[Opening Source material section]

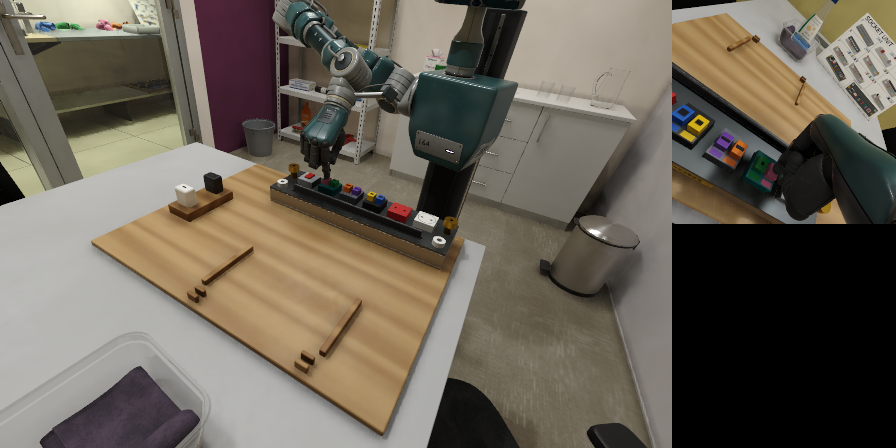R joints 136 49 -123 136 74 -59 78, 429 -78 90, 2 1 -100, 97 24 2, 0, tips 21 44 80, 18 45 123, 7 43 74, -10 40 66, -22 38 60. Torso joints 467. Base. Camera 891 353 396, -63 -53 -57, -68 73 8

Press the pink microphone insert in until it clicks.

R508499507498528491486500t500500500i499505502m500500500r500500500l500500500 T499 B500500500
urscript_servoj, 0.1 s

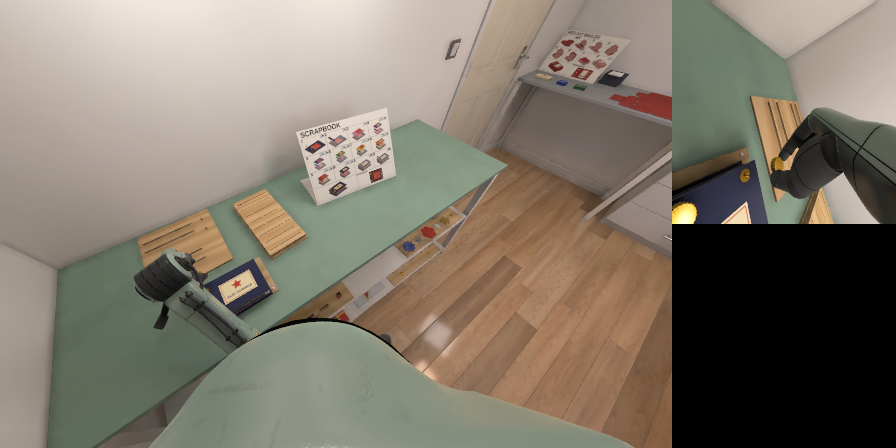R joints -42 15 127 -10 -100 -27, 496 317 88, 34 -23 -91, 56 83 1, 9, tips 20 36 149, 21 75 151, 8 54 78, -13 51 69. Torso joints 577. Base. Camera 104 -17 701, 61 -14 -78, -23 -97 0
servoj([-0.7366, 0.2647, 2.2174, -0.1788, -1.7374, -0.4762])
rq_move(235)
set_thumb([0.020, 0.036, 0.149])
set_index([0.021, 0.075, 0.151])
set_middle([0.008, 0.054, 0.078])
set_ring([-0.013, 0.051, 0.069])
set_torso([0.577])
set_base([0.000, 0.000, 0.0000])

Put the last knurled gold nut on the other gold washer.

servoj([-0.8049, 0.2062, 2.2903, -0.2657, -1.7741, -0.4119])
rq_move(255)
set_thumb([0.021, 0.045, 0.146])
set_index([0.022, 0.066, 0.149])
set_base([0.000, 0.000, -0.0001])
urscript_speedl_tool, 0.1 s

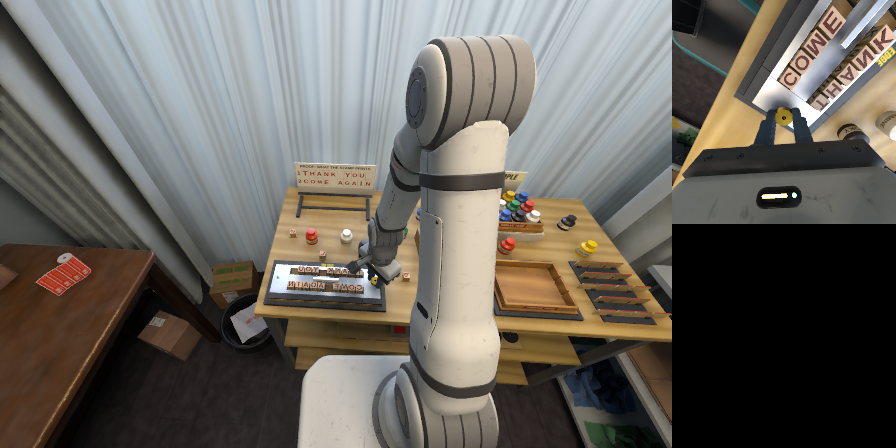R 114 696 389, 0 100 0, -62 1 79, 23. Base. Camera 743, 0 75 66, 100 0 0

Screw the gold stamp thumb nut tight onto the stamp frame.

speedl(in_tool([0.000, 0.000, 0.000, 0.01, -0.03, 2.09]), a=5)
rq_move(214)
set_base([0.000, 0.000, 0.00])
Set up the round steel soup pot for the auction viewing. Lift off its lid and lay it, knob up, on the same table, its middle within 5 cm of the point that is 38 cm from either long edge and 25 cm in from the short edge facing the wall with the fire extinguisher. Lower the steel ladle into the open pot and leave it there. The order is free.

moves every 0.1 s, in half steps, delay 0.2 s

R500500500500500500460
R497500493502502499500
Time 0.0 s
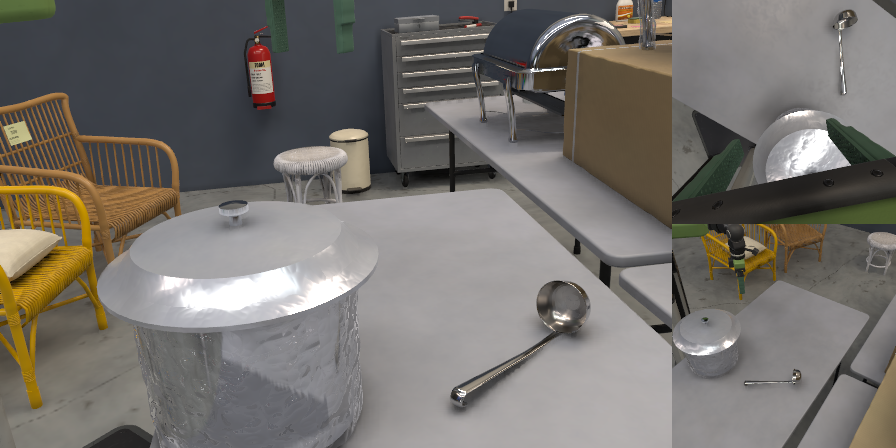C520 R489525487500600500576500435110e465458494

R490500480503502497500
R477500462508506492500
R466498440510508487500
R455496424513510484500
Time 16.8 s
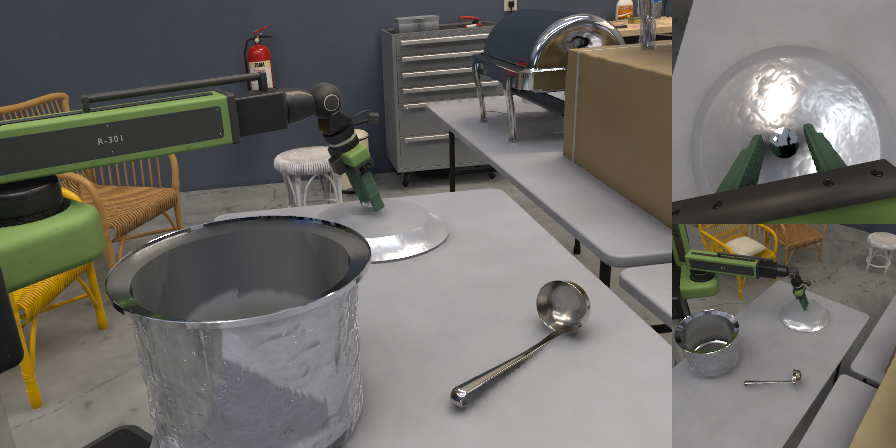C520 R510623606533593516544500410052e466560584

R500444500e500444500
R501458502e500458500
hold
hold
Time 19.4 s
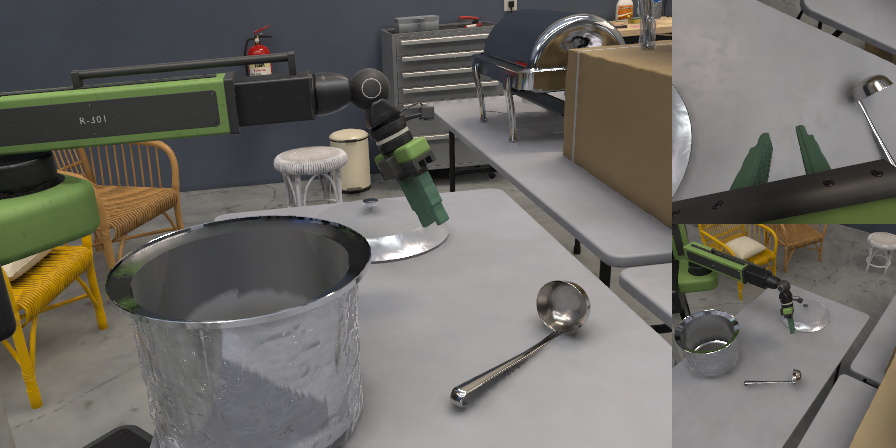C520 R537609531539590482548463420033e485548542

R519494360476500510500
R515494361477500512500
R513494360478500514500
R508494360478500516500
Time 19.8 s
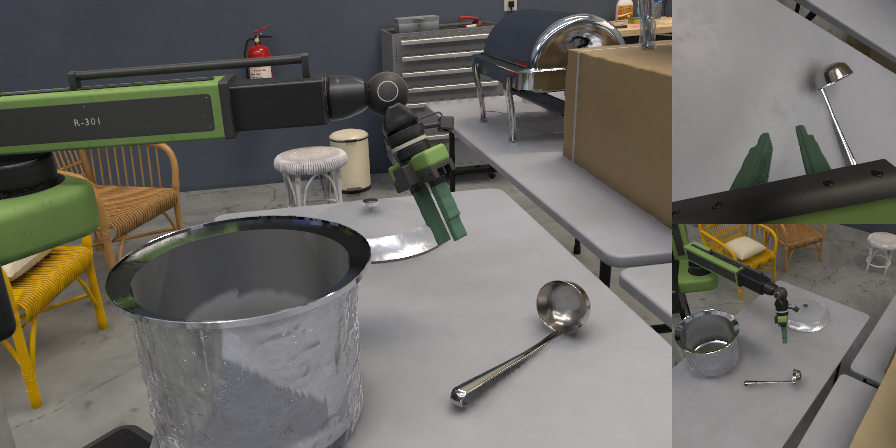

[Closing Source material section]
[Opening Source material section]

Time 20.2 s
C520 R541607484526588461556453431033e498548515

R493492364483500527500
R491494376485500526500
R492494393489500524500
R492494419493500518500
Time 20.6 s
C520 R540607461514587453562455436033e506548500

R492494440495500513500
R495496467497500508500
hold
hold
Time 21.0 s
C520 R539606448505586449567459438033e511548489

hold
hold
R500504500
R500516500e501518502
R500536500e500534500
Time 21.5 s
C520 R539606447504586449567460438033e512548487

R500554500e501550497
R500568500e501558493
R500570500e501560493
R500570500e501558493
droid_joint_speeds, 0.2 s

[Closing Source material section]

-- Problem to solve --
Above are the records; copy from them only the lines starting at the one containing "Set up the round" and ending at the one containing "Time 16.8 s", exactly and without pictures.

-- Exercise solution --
Set up the round steel soup pot for the auction viewing. Lift off its lid and lay it, knob up, on the same table, its middle within 5 cm of the point that is 38 cm from either long edge and 25 cm in from the short edge facing the wall with the fire extinguisher. Lower the steel ladle into the open pot and leave it there. The order is free.

moves every 0.1 s, in half steps, delay 0.2 s

R500500500500500500460
R497500493502502499500
Time 0.0 s
C520 R489525487500600500576500435110e465458494

R490500480503502497500
R477500462508506492500
R466498440510508487500
R455496424513510484500
Time 16.8 s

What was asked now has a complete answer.